We identified 2.4 million LE inpatient PAD-related hospitalizations from 1998 through 2007 in Florida, New Jersey, and New York; in 0.5 million of those hospitalizations, PAD was the primary diagnosis. The ratio of women to men was 46% vs 54% (P < .0001) in the overall group and in the subgroup. In the overall group, 16% of hospitalizations and 55% in the subgroup were associated with procedures. The rate of intervention was 56% for men vs 44% for women based on all PAD-related inpatient hospitalizations (P < .0001) and 56% for men vs 53% for women based on hospitalizations with PAD as the primary diagnosis (P < .0001). On average, women were older: mean age for all PAD-related hospitalizations was 73 years for women and 70 years for men (P < .0001); and 72 vs 70 years, respectively, for hospitalizations associated with procedures (P < .0001).

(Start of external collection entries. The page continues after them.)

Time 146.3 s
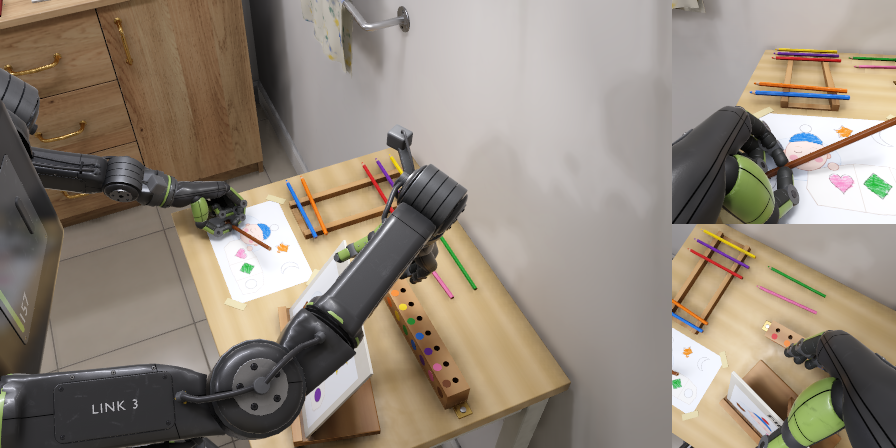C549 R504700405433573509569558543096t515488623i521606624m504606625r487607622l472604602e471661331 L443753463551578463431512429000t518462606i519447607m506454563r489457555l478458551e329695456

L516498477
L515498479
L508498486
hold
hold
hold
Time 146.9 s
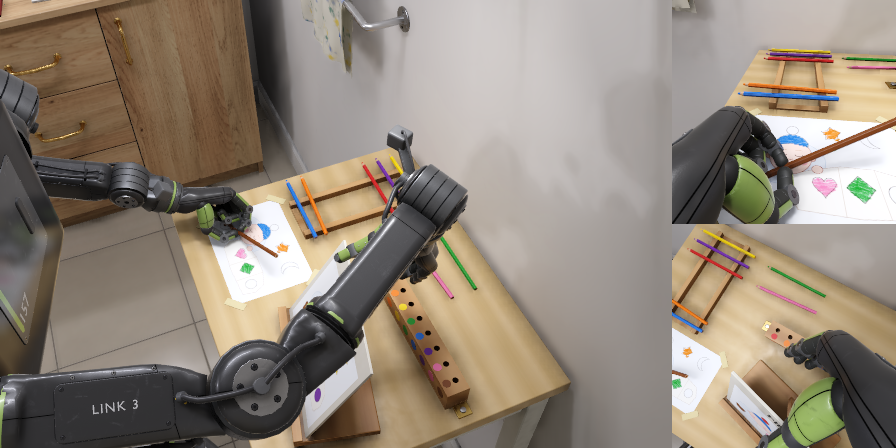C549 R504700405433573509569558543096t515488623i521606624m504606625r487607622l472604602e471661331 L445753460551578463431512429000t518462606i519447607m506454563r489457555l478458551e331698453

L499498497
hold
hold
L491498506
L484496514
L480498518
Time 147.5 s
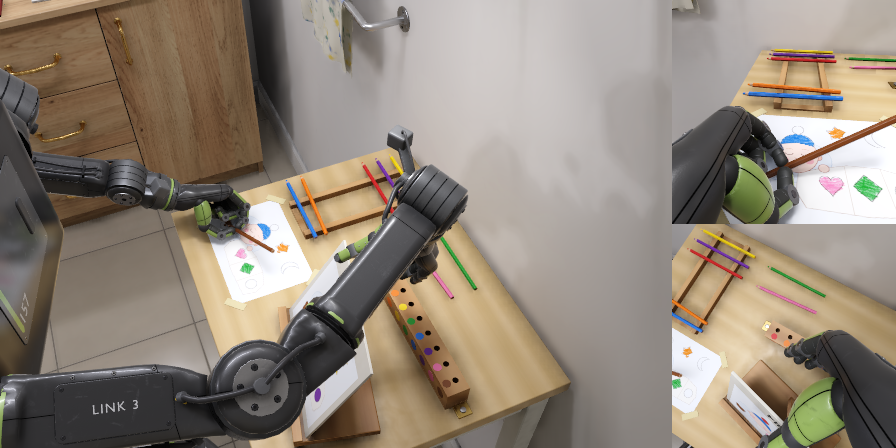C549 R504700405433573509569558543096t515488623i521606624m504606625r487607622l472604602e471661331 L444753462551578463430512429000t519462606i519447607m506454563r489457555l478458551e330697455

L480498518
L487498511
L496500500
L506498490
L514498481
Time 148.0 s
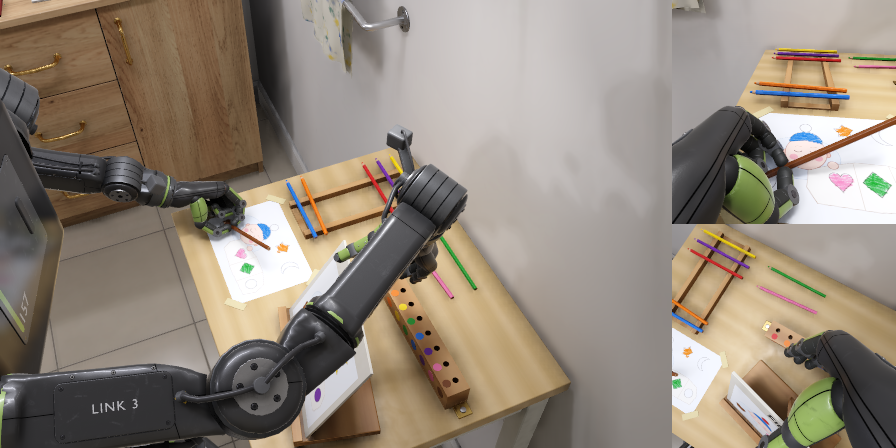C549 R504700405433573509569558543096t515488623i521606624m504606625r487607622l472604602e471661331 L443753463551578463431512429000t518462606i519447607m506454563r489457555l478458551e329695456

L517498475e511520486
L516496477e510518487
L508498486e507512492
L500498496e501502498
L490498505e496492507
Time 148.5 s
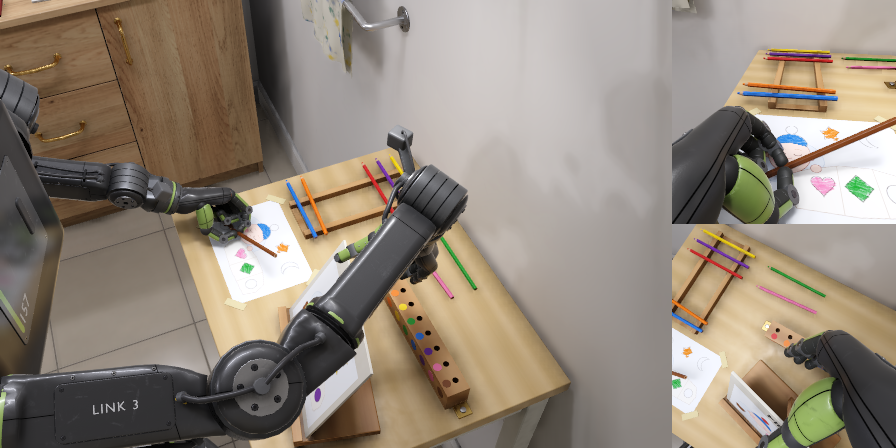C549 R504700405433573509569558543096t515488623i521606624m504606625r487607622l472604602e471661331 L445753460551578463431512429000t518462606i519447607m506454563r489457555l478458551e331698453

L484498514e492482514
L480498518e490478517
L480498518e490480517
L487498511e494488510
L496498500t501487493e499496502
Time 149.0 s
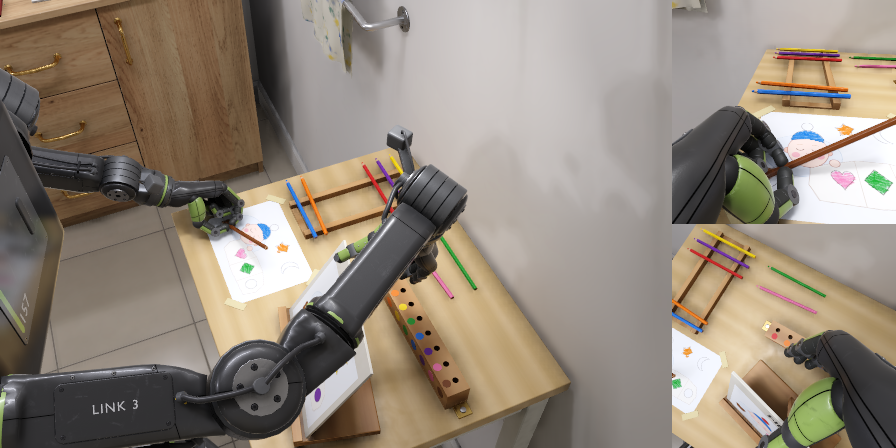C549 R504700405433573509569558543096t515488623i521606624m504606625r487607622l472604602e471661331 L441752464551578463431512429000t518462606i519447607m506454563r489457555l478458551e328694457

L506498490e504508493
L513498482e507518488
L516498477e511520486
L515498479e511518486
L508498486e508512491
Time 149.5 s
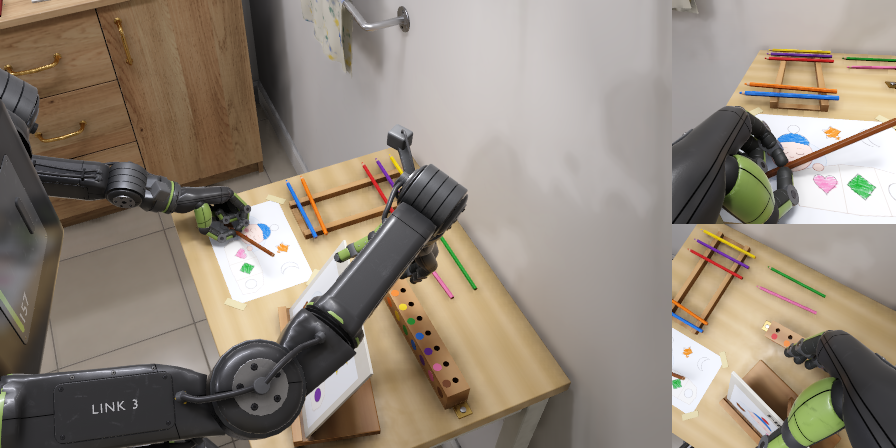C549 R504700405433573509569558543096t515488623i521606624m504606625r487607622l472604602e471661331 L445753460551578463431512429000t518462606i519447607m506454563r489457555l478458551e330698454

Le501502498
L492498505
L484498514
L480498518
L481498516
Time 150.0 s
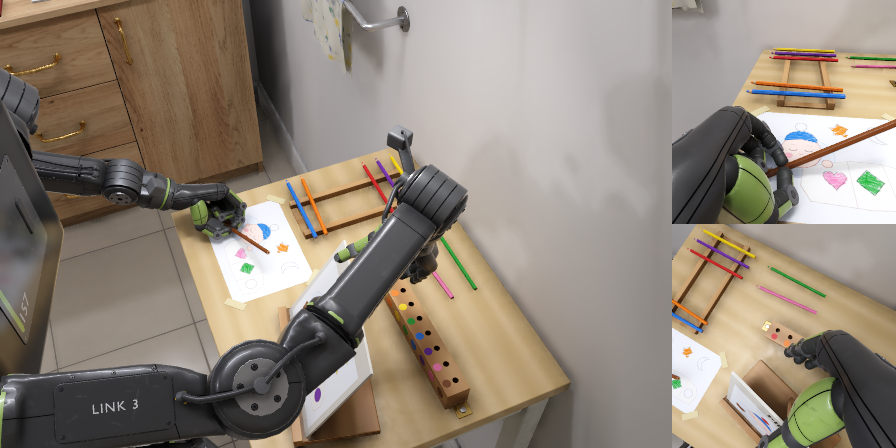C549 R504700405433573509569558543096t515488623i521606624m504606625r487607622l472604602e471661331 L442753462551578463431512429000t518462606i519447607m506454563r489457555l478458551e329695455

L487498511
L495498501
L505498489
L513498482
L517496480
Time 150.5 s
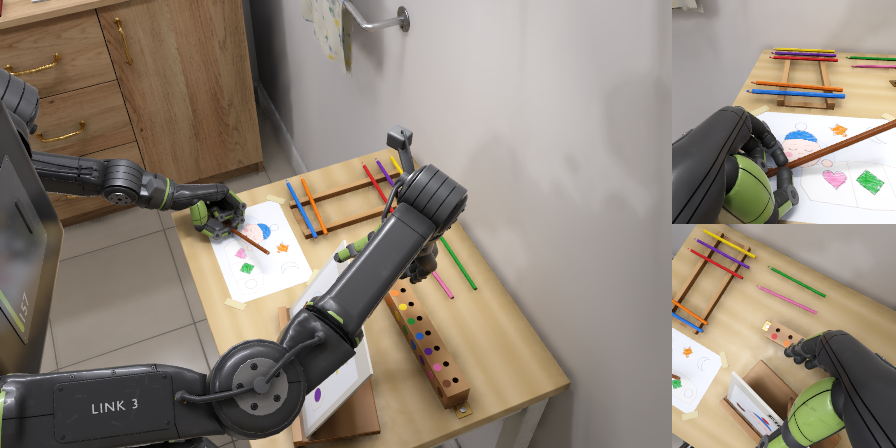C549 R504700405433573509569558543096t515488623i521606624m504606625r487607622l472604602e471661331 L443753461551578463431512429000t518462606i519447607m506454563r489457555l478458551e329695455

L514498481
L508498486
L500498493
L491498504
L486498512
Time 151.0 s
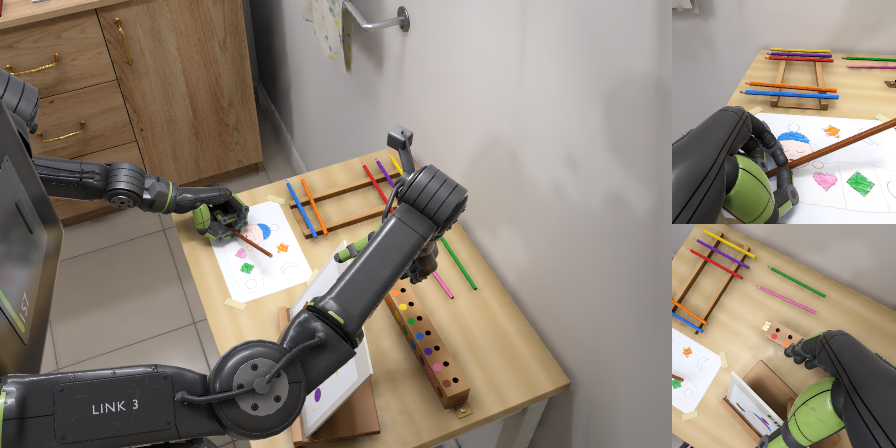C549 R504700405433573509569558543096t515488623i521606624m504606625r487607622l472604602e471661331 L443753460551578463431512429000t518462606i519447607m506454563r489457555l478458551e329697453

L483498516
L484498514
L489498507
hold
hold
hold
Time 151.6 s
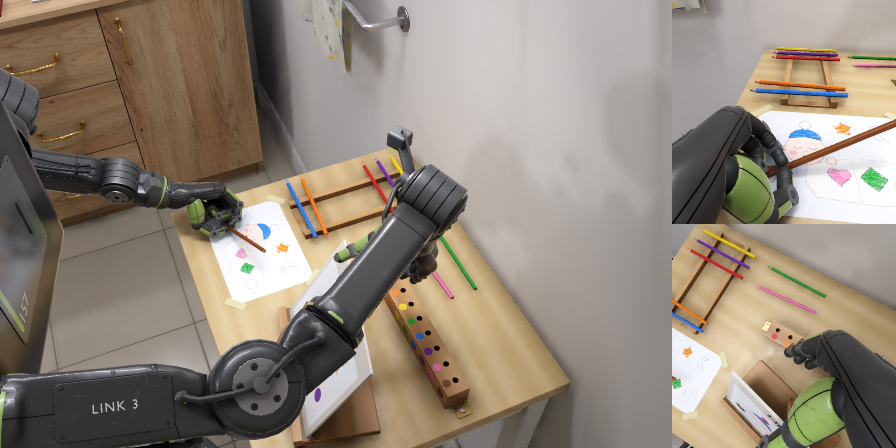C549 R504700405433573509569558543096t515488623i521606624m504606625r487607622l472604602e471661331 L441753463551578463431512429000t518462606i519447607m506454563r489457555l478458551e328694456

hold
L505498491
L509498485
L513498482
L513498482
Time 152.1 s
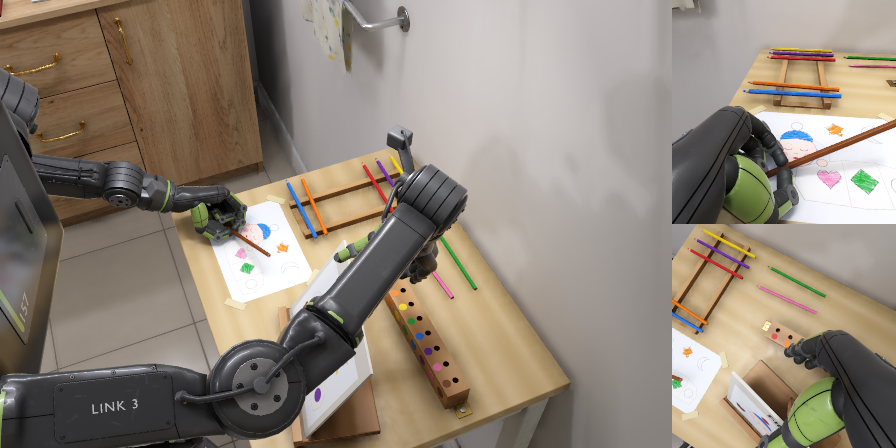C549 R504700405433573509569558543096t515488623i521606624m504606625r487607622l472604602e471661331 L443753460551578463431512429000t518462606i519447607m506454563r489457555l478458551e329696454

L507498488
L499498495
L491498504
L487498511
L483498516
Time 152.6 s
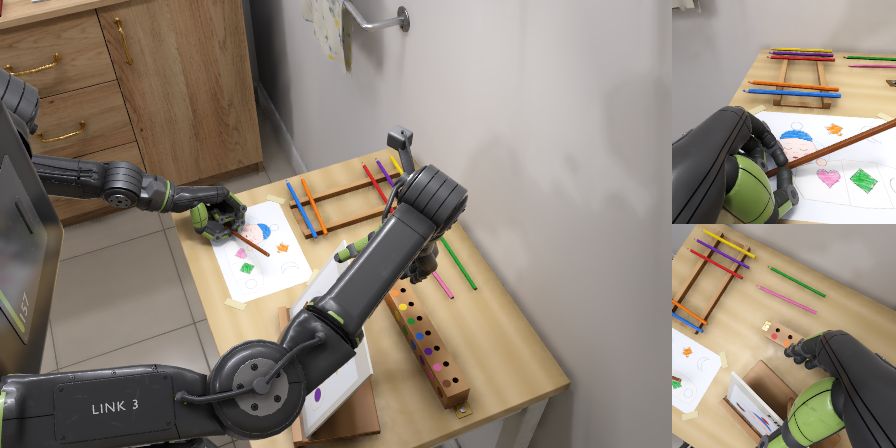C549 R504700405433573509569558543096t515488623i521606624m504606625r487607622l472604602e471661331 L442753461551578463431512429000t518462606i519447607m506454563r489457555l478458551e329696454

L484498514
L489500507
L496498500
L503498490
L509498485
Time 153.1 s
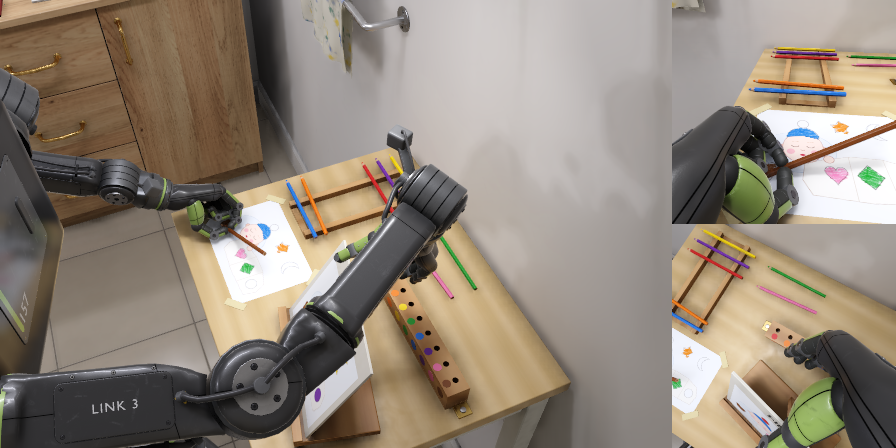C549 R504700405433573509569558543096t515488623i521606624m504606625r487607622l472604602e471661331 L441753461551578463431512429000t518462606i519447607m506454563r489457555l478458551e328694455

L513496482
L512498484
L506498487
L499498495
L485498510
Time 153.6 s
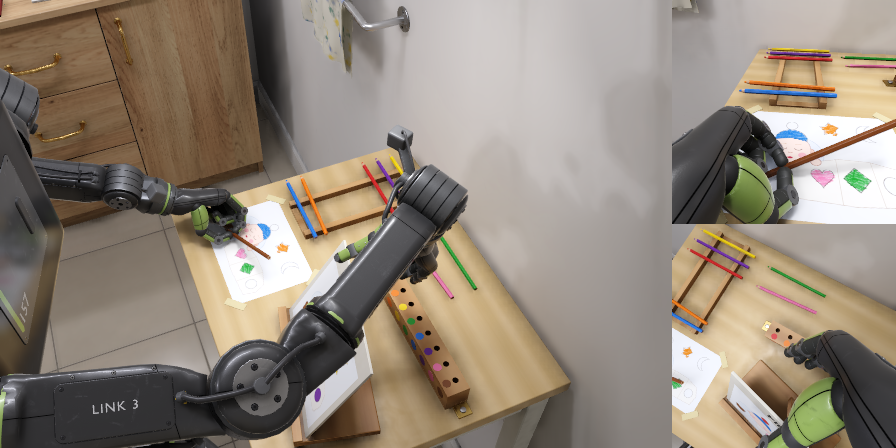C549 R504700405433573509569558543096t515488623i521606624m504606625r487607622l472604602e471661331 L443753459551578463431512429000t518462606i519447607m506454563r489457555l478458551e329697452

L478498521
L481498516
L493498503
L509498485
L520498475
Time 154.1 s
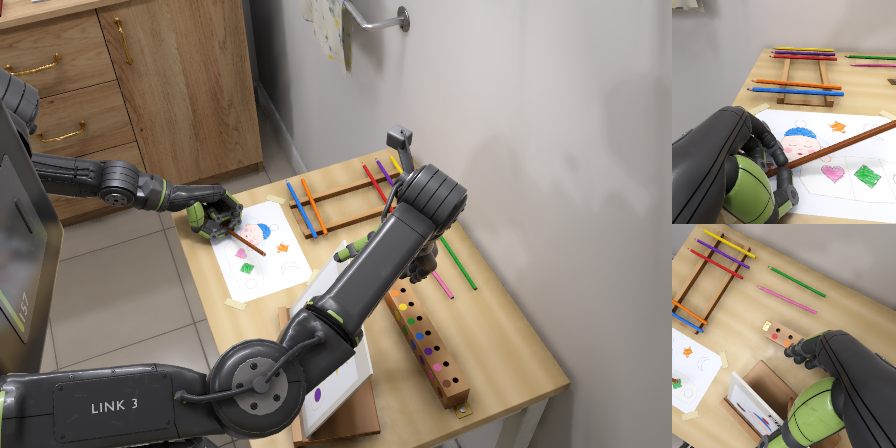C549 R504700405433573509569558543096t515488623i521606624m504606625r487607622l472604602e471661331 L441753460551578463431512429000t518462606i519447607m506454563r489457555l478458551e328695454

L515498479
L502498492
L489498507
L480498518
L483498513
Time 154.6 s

Trend analysis of hospitalizations 

There was an increase in per capita hospitalizations for PAD (primary and secondary diagnoses) from 1998 through 2005. Admissions plateaued for the years 2006 through 2007. This trend was noted in both genders (Fig 1, A). A slight decrease occurred in per capita vascular inpatient procedures during this period (Fig 1, B).

  • View full-size image.
  • Fig 1. 

    A, Trends in peripheral arterial disease (PAD) hospitalizations and (B) PAD hospitalizations associated with a vascular procedure. The solid lines show trends in hospitalizations based on primary and secondary diagnoses, and the dashed lines show trends in hospitalizations based on primary diagnoses only. C, The proportion of PAD hospitalizations with procedure for women (red) and men (blue) are shown from 1998 to 2007.

When trends were compared by gender, women had 18% to 27% fewer PAD hospitalizations per capita (P < .0001; Fig 1, A) and 33% to 49% fewer reported vascular procedures per capita than men (Fig 1, B) throughout the study period. Furthermore, women hospitalized for PAD were less likely than men to undergo a procedure (Fig 1, C). This gender-related difference in per capita hospitalizations and vascular procedures was also observed in each age group: 40 to 59, 60 to 69 and ≥80 (P < .0001 for each).

As age progressed, the gender difference diminished. Women aged 40 to 59 years had 42% fewer PAD-related hospitalizations than men, whereas women aged 60 to 69 and octogenarians had 38% and 29% fewer hospitalizations, respectively. The same trend was observed in procedural hospitalizations: the per capita difference between genders decreased from 46% to 42% and to 30% as ages progressed from 40 to 59, to 60 to 69, and to ≥80 years.

When we analyzed trends in the types of admissions and diagnoses, we found that although women were less likely to be admitted for LE PAD, they were persistently more likely to be hospitalized emergently. In fact, 56% of women vs 51% of men with primary PAD diagnoses were hospitalized emergently in 1998 and 57% vs 53% in 2007. The difference between these trends was constant throughout the decade (P < .0001; Fig 2).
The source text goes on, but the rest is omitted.